KR: How do you envision teixobactin molecules will be used in a clinical setting?

IS: Our goal is to have a number of viable drugs from our modular synthetic teixobactin platform, which can be used as a “last line of defense” against superbugs to improve and save millions of lives currently lost due to antibiotic resistance-associated infections. Importantly, our synthetic teixobactins killed a wide range of resistant bacteria, such as MRSA taken from human patients, where current antibiotics fail. Moreover, synthetic teixobactins are also stable at room temperature; a cold chain is not required. Therefore, they have the potential to tackle resistant bacterial infections in diverse clinical settings around the world.

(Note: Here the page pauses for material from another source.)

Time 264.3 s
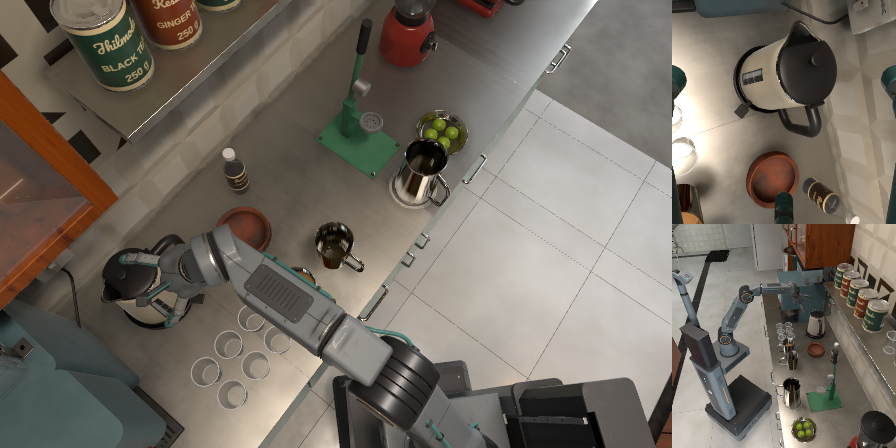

Dr. Ishwar Singh was speaking to Kate Robinson, Assistant Editor for Technology Networks.

About the interviewee:

Dr. Ishwar Singh is a reader in antimicrobial drug discovery and development, Department of Pharmacology and Therapeutics and Chemistry at the University of Liverpool. He has a PhD in organic chemistry, biocatalysts, nucleosides, nucleotides and DNA protein interactions from University of Delhi, India. He has 25 Years of experience in organic chemistry focusing on drug design and development, antimicrobials, bioconjugations, biologics delivery, nucleic acids and peptide modifications. He leads several groundbreaking research programs focused on antimicrobial drug discovery and development.